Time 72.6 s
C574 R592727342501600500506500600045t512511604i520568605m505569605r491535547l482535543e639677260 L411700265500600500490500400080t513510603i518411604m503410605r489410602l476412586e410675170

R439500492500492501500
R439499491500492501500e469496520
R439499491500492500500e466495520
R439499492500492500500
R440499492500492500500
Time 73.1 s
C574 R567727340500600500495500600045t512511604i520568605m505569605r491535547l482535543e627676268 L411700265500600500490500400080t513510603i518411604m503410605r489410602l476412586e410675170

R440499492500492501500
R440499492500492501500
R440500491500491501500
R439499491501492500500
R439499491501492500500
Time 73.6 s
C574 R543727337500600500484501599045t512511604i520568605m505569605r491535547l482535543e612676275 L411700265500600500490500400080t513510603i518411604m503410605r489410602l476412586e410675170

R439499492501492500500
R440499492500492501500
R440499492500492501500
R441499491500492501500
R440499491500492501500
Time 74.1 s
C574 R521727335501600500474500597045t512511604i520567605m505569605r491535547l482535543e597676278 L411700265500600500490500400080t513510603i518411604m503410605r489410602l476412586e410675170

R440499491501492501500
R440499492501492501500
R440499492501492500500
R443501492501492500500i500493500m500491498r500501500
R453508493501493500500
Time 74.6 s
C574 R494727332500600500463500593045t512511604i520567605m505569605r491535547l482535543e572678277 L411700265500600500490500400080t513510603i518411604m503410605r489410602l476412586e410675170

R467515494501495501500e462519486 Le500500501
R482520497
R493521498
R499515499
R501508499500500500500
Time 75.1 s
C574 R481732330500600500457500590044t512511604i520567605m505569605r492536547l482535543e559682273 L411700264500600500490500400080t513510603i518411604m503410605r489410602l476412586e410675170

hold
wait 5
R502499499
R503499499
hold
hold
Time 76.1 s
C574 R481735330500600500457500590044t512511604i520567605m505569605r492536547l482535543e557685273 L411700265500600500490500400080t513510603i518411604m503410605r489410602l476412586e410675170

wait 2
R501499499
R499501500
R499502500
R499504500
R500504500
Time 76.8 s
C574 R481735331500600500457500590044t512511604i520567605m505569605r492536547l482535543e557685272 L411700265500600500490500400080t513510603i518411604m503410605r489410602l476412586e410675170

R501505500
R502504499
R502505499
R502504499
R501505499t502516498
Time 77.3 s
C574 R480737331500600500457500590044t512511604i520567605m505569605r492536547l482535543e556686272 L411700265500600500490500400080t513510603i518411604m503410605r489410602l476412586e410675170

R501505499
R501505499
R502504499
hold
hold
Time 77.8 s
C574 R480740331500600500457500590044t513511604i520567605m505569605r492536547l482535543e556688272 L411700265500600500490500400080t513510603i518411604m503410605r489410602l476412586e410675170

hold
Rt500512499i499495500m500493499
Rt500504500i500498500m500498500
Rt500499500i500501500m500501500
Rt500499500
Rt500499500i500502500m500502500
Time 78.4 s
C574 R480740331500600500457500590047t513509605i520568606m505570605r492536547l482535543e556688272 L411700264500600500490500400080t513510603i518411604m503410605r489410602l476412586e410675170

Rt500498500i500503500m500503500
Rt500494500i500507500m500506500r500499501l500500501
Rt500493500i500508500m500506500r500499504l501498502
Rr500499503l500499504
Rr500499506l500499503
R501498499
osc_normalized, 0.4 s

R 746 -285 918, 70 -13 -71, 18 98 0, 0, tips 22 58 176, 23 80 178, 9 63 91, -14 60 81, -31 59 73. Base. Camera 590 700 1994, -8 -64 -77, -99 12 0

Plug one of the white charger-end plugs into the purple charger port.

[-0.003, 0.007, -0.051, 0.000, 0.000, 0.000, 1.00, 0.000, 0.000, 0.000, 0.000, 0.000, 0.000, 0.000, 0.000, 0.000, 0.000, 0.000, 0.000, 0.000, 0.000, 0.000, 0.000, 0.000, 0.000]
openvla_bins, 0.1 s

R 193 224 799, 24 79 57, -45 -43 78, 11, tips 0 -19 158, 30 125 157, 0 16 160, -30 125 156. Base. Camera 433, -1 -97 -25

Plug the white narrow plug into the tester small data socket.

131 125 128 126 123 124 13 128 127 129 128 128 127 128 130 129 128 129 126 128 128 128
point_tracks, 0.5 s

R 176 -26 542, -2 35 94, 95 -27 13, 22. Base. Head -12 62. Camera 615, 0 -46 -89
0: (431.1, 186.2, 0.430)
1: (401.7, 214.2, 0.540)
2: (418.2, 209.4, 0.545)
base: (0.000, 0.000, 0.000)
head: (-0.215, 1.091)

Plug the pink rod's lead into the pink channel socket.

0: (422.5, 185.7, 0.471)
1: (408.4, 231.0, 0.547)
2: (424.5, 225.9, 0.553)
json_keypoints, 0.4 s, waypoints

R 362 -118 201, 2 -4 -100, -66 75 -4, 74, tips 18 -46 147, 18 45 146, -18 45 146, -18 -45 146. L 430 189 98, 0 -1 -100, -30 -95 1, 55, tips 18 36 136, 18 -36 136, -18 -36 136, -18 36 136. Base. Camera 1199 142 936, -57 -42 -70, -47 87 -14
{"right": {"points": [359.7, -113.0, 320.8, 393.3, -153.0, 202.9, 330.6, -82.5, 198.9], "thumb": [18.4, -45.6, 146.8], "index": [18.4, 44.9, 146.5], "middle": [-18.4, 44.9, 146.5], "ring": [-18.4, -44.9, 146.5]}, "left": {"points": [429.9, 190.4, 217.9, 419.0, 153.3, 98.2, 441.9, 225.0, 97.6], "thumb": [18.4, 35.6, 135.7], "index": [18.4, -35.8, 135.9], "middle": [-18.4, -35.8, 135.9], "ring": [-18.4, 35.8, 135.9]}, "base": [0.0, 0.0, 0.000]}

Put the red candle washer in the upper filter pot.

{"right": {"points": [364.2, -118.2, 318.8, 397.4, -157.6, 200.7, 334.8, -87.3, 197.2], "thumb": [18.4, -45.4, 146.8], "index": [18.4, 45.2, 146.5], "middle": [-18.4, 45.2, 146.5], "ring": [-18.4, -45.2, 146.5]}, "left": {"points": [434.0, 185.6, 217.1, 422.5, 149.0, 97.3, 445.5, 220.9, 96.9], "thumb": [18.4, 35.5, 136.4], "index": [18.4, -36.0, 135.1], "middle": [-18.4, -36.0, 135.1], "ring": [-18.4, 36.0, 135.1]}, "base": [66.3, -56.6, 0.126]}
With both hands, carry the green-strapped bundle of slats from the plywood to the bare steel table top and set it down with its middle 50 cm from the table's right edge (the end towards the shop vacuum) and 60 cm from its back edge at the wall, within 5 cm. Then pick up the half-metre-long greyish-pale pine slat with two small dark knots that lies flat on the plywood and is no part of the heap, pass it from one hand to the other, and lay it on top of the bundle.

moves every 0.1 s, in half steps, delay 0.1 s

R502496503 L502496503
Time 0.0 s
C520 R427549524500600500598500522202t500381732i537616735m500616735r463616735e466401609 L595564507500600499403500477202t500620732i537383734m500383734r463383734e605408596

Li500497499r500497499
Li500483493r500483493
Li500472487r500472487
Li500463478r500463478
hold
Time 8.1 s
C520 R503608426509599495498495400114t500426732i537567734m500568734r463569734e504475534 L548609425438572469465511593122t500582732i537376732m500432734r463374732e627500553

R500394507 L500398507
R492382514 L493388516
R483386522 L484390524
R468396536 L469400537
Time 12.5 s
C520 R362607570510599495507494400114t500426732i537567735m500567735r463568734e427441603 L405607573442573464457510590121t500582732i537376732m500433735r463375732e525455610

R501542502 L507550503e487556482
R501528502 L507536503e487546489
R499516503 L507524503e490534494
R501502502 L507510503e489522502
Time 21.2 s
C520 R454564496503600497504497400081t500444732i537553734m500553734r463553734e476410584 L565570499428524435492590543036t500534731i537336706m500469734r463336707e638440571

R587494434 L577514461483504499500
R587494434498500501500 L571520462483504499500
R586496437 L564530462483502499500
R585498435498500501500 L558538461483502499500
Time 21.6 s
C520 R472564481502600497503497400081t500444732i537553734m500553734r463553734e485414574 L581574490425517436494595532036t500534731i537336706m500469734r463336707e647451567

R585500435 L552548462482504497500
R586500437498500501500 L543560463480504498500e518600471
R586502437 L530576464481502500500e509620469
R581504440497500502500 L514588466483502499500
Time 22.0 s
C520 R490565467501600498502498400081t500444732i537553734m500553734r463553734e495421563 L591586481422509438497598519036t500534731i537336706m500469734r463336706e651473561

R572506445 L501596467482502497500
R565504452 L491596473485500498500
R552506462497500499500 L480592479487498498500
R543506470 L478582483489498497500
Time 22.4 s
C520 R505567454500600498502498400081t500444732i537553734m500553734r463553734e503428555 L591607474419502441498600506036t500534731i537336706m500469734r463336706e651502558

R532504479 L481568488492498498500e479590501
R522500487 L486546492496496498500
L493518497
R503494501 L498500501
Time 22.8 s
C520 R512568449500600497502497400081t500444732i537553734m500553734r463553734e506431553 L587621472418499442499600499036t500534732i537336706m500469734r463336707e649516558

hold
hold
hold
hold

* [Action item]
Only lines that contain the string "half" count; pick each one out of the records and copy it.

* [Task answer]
With both hands, carry the green-strapped bundle of slats from the plywood to the bare steel table top and set it down with its middle 50 cm from the table's right edge (the end towards the shop vacuum) and 60 cm from its back edge at the wall, within 5 cm. Then pick up the half-metre-long greyish-pale pine slat with two small dark knots that lies flat on the plywood and is no part of the heap, pass it from one hand to the other, and lay it on top of the bundle.
moves every 0.1 s, in half steps, delay 0.1 s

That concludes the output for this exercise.